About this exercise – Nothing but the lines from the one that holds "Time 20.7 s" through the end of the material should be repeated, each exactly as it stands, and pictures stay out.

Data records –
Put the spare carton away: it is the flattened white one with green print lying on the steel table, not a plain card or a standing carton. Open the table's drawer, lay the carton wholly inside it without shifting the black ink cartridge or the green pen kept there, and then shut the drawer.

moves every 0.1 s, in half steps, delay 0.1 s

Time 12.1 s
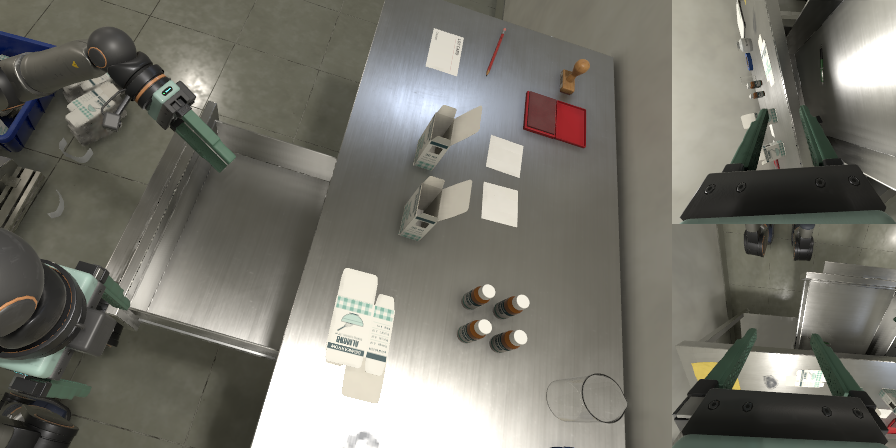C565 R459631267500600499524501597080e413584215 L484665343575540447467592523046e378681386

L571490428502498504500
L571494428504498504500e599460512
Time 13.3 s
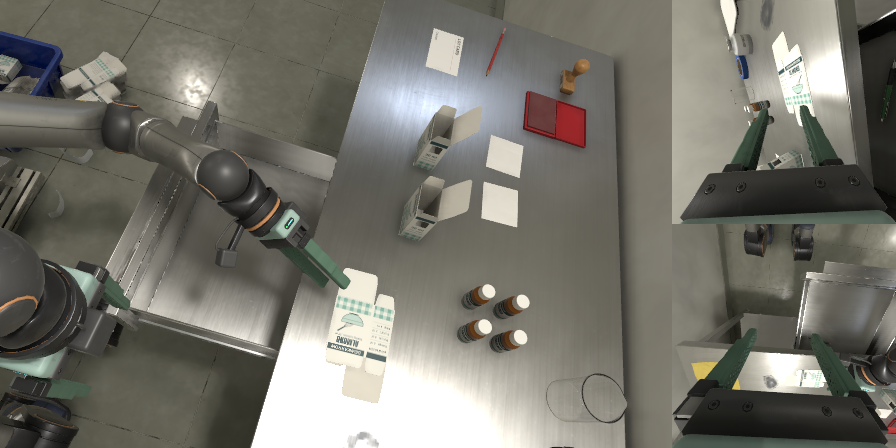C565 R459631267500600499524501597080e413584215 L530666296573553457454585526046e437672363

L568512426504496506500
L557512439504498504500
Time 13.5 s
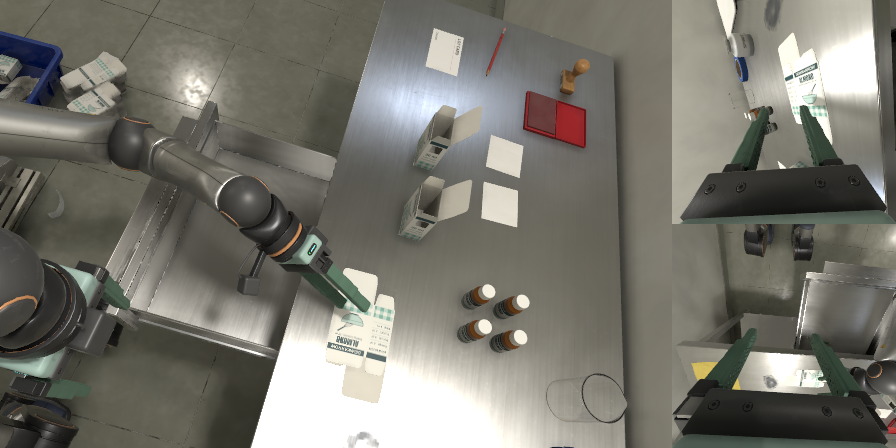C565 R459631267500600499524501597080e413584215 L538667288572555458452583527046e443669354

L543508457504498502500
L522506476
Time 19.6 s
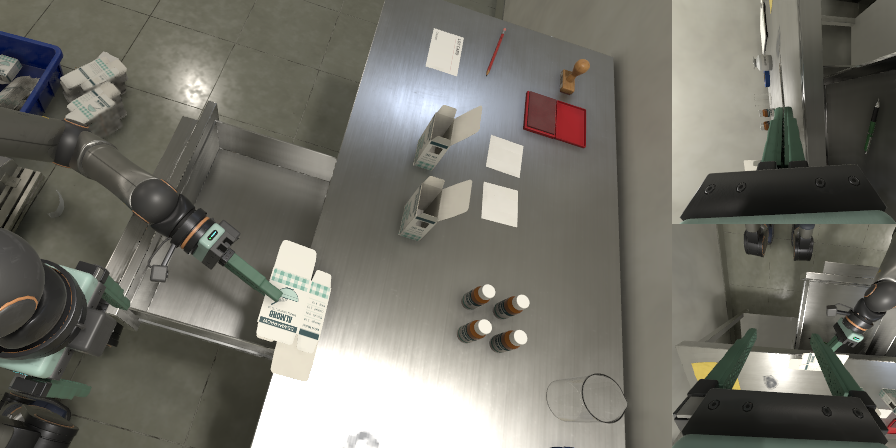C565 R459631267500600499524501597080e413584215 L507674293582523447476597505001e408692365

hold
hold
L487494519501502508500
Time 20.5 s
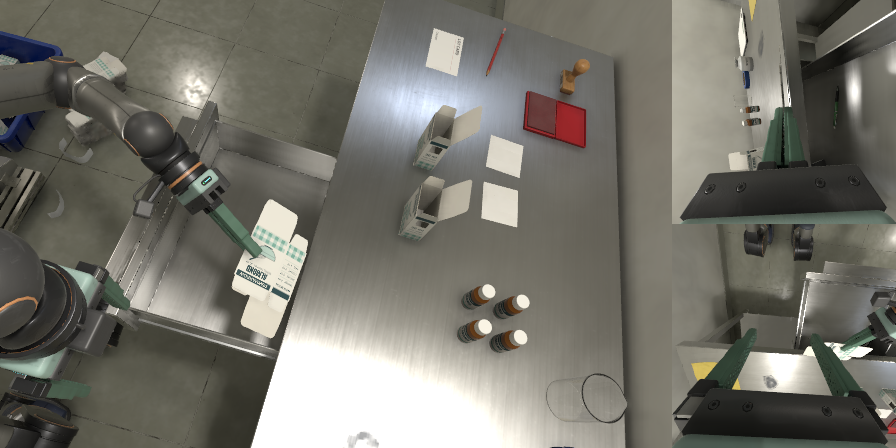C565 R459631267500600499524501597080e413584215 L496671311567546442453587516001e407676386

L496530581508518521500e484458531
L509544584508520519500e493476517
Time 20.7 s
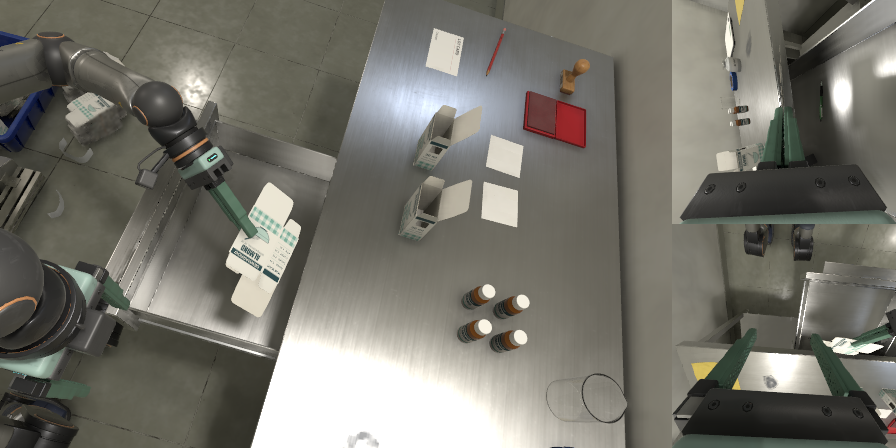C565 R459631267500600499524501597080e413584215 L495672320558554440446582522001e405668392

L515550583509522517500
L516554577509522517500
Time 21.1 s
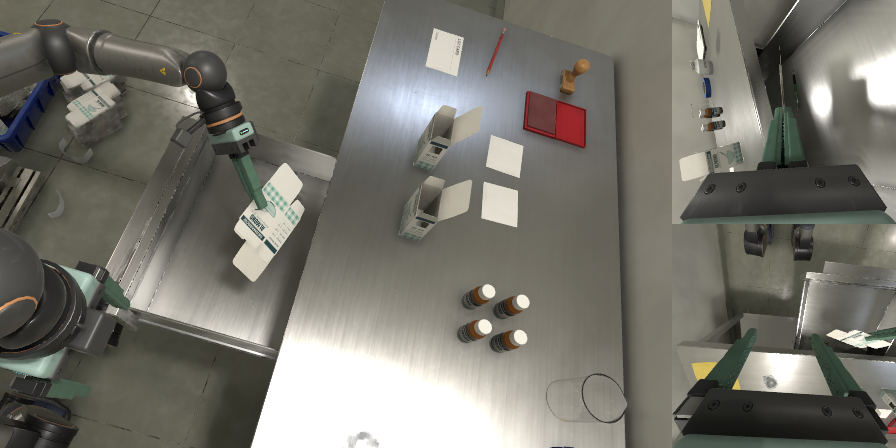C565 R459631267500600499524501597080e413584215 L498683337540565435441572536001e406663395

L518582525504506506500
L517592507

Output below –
Time 20.7 s
C565 R459631267500600499524501597080e413584215 L495672320558554440446582522001e405668392

L515550583509522517500
L516554577509522517500
Time 21.1 s
C565 R459631267500600499524501597080e413584215 L498683337540565435441572536001e406663395

L518582525504506506500
L517592507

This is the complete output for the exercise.